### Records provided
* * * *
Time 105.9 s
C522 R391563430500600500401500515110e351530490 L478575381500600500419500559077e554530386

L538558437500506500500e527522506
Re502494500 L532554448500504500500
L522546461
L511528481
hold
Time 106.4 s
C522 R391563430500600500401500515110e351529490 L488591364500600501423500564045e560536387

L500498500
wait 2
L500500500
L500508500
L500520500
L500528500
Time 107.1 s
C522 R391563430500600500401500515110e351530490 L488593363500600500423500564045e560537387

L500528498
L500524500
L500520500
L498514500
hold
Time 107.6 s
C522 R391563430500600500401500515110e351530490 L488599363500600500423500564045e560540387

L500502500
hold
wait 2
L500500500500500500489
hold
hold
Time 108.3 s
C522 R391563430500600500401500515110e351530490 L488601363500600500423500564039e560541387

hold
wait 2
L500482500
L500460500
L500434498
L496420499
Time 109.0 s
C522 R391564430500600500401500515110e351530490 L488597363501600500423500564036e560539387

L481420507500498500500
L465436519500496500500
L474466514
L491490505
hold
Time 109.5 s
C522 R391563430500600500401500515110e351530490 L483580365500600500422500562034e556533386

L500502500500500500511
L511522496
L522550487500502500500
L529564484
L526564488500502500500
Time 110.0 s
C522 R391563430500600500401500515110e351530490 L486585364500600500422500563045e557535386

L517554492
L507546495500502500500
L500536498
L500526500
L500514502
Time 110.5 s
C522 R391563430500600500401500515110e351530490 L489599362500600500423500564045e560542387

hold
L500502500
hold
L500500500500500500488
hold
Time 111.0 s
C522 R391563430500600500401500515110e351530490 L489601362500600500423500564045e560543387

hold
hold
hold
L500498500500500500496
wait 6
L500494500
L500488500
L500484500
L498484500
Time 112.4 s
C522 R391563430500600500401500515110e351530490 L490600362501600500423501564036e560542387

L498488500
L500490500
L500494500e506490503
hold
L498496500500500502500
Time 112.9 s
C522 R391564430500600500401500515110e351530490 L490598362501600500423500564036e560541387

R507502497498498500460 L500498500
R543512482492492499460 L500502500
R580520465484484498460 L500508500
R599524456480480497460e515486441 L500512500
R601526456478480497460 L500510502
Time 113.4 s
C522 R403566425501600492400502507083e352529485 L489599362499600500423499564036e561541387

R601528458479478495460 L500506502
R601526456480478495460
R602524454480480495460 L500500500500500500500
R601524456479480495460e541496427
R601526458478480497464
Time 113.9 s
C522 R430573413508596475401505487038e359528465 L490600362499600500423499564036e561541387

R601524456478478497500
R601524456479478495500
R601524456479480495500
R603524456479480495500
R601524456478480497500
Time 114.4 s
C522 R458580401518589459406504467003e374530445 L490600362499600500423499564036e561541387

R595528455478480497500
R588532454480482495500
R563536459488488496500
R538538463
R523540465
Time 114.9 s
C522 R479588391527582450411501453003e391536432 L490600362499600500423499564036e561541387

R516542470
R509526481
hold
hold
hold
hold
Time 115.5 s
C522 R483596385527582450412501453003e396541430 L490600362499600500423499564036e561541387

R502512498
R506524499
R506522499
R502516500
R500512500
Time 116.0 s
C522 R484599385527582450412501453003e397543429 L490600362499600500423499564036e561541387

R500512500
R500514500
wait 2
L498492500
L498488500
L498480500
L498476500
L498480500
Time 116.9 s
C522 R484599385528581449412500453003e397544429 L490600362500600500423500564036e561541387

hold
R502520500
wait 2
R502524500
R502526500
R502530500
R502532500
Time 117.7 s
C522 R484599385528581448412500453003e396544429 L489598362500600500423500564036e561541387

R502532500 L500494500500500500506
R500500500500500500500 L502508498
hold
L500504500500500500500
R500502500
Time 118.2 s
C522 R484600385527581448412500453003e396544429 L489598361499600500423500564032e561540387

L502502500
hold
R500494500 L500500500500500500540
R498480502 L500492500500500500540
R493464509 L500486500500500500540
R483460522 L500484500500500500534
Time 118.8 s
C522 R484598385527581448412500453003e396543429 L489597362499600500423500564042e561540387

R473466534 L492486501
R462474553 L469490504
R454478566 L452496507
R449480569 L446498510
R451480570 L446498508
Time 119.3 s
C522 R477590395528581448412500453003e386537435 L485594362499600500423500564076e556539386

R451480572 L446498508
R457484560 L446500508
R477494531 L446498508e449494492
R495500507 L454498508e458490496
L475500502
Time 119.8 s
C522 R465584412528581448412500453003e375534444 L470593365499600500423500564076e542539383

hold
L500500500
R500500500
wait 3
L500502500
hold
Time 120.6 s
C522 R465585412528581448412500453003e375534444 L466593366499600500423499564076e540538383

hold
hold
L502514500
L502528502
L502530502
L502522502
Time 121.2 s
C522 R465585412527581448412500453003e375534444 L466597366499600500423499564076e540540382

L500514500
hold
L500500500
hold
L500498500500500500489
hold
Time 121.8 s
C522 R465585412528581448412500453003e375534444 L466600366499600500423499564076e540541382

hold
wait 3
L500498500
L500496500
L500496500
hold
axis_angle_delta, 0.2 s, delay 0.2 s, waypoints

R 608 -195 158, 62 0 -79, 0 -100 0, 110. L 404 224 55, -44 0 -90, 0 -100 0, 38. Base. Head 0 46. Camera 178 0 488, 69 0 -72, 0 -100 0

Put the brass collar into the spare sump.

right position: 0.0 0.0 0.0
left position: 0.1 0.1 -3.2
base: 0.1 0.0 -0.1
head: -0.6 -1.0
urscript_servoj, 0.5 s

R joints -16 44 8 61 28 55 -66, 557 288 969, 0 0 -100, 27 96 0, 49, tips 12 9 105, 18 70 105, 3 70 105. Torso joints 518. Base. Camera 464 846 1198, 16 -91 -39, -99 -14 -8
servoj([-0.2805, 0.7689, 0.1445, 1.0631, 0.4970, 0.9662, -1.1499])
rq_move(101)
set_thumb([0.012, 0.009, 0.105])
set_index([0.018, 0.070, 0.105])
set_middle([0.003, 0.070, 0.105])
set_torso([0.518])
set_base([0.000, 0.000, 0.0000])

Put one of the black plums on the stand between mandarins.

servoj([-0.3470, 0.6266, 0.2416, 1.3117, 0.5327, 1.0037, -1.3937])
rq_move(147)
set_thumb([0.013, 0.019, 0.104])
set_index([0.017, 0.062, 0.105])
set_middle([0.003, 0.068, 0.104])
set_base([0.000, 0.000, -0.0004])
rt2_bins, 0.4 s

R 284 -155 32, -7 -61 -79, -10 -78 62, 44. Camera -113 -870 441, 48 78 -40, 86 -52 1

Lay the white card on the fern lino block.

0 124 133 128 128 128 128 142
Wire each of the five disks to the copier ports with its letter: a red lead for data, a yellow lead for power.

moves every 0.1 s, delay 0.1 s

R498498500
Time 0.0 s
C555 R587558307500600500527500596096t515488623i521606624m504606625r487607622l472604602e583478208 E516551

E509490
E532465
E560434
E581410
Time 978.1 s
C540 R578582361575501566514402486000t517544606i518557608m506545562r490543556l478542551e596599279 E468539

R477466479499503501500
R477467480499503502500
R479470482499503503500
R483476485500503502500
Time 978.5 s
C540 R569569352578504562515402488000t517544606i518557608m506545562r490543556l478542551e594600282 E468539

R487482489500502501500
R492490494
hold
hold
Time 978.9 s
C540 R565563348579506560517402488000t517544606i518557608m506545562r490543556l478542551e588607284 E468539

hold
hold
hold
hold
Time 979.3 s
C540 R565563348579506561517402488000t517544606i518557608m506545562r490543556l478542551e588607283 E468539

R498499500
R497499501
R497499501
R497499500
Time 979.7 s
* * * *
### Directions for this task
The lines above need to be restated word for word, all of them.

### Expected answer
Time 105.9 s
C522 R391563430500600500401500515110e351530490 L478575381500600500419500559077e554530386

L538558437500506500500e527522506
Re502494500 L532554448500504500500
L522546461
L511528481
hold
Time 106.4 s
C522 R391563430500600500401500515110e351529490 L488591364500600501423500564045e560536387

L500498500
wait 2
L500500500
L500508500
L500520500
L500528500
Time 107.1 s
C522 R391563430500600500401500515110e351530490 L488593363500600500423500564045e560537387

L500528498
L500524500
L500520500
L498514500
hold
Time 107.6 s
C522 R391563430500600500401500515110e351530490 L488599363500600500423500564045e560540387

L500502500
hold
wait 2
L500500500500500500489
hold
hold
Time 108.3 s
C522 R391563430500600500401500515110e351530490 L488601363500600500423500564039e560541387

hold
wait 2
L500482500
L500460500
L500434498
L496420499
Time 109.0 s
C522 R391564430500600500401500515110e351530490 L488597363501600500423500564036e560539387

L481420507500498500500
L465436519500496500500
L474466514
L491490505
hold
Time 109.5 s
C522 R391563430500600500401500515110e351530490 L483580365500600500422500562034e556533386

L500502500500500500511
L511522496
L522550487500502500500
L529564484
L526564488500502500500
Time 110.0 s
C522 R391563430500600500401500515110e351530490 L486585364500600500422500563045e557535386

L517554492
L507546495500502500500
L500536498
L500526500
L500514502
Time 110.5 s
C522 R391563430500600500401500515110e351530490 L489599362500600500423500564045e560542387

hold
L500502500
hold
L500500500500500500488
hold
Time 111.0 s
C522 R391563430500600500401500515110e351530490 L489601362500600500423500564045e560543387

hold
hold
hold
L500498500500500500496
wait 6
L500494500
L500488500
L500484500
L498484500
Time 112.4 s
C522 R391563430500600500401500515110e351530490 L490600362501600500423501564036e560542387

L498488500
L500490500
L500494500e506490503
hold
L498496500500500502500
Time 112.9 s
C522 R391564430500600500401500515110e351530490 L490598362501600500423500564036e560541387

R507502497498498500460 L500498500
R543512482492492499460 L500502500
R580520465484484498460 L500508500
R599524456480480497460e515486441 L500512500
R601526456478480497460 L500510502
Time 113.4 s
C522 R403566425501600492400502507083e352529485 L489599362499600500423499564036e561541387

R601528458479478495460 L500506502
R601526456480478495460
R602524454480480495460 L500500500500500500500
R601524456479480495460e541496427
R601526458478480497464
Time 113.9 s
C522 R430573413508596475401505487038e359528465 L490600362499600500423499564036e561541387

R601524456478478497500
R601524456479478495500
R601524456479480495500
R603524456479480495500
R601524456478480497500
Time 114.4 s
C522 R458580401518589459406504467003e374530445 L490600362499600500423499564036e561541387

R595528455478480497500
R588532454480482495500
R563536459488488496500
R538538463
R523540465
Time 114.9 s
C522 R479588391527582450411501453003e391536432 L490600362499600500423499564036e561541387

R516542470
R509526481
hold
hold
hold
hold
Time 115.5 s
C522 R483596385527582450412501453003e396541430 L490600362499600500423499564036e561541387

R502512498
R506524499
R506522499
R502516500
R500512500
Time 116.0 s
C522 R484599385527582450412501453003e397543429 L490600362499600500423499564036e561541387

R500512500
R500514500
wait 2
L498492500
L498488500
L498480500
L498476500
L498480500
Time 116.9 s
C522 R484599385528581449412500453003e397544429 L490600362500600500423500564036e561541387

hold
R502520500
wait 2
R502524500
R502526500
R502530500
R502532500
Time 117.7 s
C522 R484599385528581448412500453003e396544429 L489598362500600500423500564036e561541387

R502532500 L500494500500500500506
R500500500500500500500 L502508498
hold
L500504500500500500500
R500502500
Time 118.2 s
C522 R484600385527581448412500453003e396544429 L489598361499600500423500564032e561540387

L502502500
hold
R500494500 L500500500500500500540
R498480502 L500492500500500500540
R493464509 L500486500500500500540
R483460522 L500484500500500500534
Time 118.8 s
C522 R484598385527581448412500453003e396543429 L489597362499600500423500564042e561540387

R473466534 L492486501
R462474553 L469490504
R454478566 L452496507
R449480569 L446498510
R451480570 L446498508
Time 119.3 s
C522 R477590395528581448412500453003e386537435 L485594362499600500423500564076e556539386

R451480572 L446498508
R457484560 L446500508
R477494531 L446498508e449494492
R495500507 L454498508e458490496
L475500502
Time 119.8 s
C522 R465584412528581448412500453003e375534444 L470593365499600500423500564076e542539383

hold
L500500500
R500500500
wait 3
L500502500
hold
Time 120.6 s
C522 R465585412528581448412500453003e375534444 L466593366499600500423499564076e540538383

hold
hold
L502514500
L502528502
L502530502
L502522502
Time 121.2 s
C522 R465585412527581448412500453003e375534444 L466597366499600500423499564076e540540382

L500514500
hold
L500500500
hold
L500498500500500500489
hold
Time 121.8 s
C522 R465585412528581448412500453003e375534444 L466600366499600500423499564076e540541382

hold
wait 3
L500498500
L500496500
L500496500
hold
axis_angle_delta, 0.2 s, delay 0.2 s, waypoints

R 608 -195 158, 62 0 -79, 0 -100 0, 110. L 404 224 55, -44 0 -90, 0 -100 0, 38. Base. Head 0 46. Camera 178 0 488, 69 0 -72, 0 -100 0

Put the brass collar into the spare sump.

right position: 0.0 0.0 0.0
left position: 0.1 0.1 -3.2
base: 0.1 0.0 -0.1
head: -0.6 -1.0
urscript_servoj, 0.5 s

R joints -16 44 8 61 28 55 -66, 557 288 969, 0 0 -100, 27 96 0, 49, tips 12 9 105, 18 70 105, 3 70 105. Torso joints 518. Base. Camera 464 846 1198, 16 -91 -39, -99 -14 -8
servoj([-0.2805, 0.7689, 0.1445, 1.0631, 0.4970, 0.9662, -1.1499])
rq_move(101)
set_thumb([0.012, 0.009, 0.105])
set_index([0.018, 0.070, 0.105])
set_middle([0.003, 0.070, 0.105])
set_torso([0.518])
set_base([0.000, 0.000, 0.0000])

Put one of the black plums on the stand between mandarins.

servoj([-0.3470, 0.6266, 0.2416, 1.3117, 0.5327, 1.0037, -1.3937])
rq_move(147)
set_thumb([0.013, 0.019, 0.104])
set_index([0.017, 0.062, 0.105])
set_middle([0.003, 0.068, 0.104])
set_base([0.000, 0.000, -0.0004])
rt2_bins, 0.4 s

R 284 -155 32, -7 -61 -79, -10 -78 62, 44. Camera -113 -870 441, 48 78 -40, 86 -52 1

Lay the white card on the fern lino block.

0 124 133 128 128 128 128 142
Wire each of the five disks to the copier ports with its letter: a red lead for data, a yellow lead for power.

moves every 0.1 s, delay 0.1 s

R498498500
Time 0.0 s
C555 R587558307500600500527500596096t515488623i521606624m504606625r487607622l472604602e583478208 E516551

E509490
E532465
E560434
E581410
Time 978.1 s
C540 R578582361575501566514402486000t517544606i518557608m506545562r490543556l478542551e596599279 E468539

R477466479499503501500
R477467480499503502500
R479470482499503503500
R483476485500503502500
Time 978.5 s
C540 R569569352578504562515402488000t517544606i518557608m506545562r490543556l478542551e594600282 E468539

R487482489500502501500
R492490494
hold
hold
Time 978.9 s
C540 R565563348579506560517402488000t517544606i518557608m506545562r490543556l478542551e588607284 E468539

hold
hold
hold
hold
Time 979.3 s
C540 R565563348579506561517402488000t517544606i518557608m506545562r490543556l478542551e588607283 E468539

R498499500
R497499501
R497499501
R497499500
Time 979.7 s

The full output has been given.